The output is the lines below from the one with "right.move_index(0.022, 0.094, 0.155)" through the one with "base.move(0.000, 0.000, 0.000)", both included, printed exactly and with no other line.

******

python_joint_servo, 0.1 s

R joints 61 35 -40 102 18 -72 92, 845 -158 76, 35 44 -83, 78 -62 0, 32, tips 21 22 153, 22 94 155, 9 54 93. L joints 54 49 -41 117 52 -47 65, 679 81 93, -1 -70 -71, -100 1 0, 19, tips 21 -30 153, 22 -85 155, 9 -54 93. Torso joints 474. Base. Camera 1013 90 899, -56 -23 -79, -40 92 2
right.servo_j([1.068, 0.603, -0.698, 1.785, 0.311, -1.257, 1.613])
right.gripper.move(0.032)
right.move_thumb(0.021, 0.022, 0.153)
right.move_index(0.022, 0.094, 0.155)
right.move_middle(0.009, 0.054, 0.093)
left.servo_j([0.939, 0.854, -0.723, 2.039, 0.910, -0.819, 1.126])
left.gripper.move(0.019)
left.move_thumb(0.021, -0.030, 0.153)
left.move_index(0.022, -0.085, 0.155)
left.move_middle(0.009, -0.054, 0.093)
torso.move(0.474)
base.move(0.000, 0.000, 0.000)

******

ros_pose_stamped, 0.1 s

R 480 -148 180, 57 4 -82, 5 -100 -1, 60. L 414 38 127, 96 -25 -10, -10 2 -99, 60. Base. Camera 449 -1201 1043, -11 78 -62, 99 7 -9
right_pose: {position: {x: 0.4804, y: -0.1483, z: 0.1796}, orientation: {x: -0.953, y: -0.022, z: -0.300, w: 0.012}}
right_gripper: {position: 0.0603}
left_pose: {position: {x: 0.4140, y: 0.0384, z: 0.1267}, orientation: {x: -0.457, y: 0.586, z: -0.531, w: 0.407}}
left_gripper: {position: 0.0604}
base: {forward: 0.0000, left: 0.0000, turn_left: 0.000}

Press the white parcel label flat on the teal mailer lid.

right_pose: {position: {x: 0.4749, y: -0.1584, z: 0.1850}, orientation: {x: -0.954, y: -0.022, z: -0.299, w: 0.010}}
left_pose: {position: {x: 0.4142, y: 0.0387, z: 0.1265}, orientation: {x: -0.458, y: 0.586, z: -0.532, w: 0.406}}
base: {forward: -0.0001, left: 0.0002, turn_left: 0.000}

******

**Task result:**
right.move_index(0.022, 0.094, 0.155)
right.move_middle(0.009, 0.054, 0.093)
left.servo_j([0.939, 0.854, -0.723, 2.039, 0.910, -0.819, 1.126])
left.gripper.move(0.019)
left.move_thumb(0.021, -0.030, 0.153)
left.move_index(0.022, -0.085, 0.155)
left.move_middle(0.009, -0.054, 0.093)
torso.move(0.474)
base.move(0.000, 0.000, 0.000)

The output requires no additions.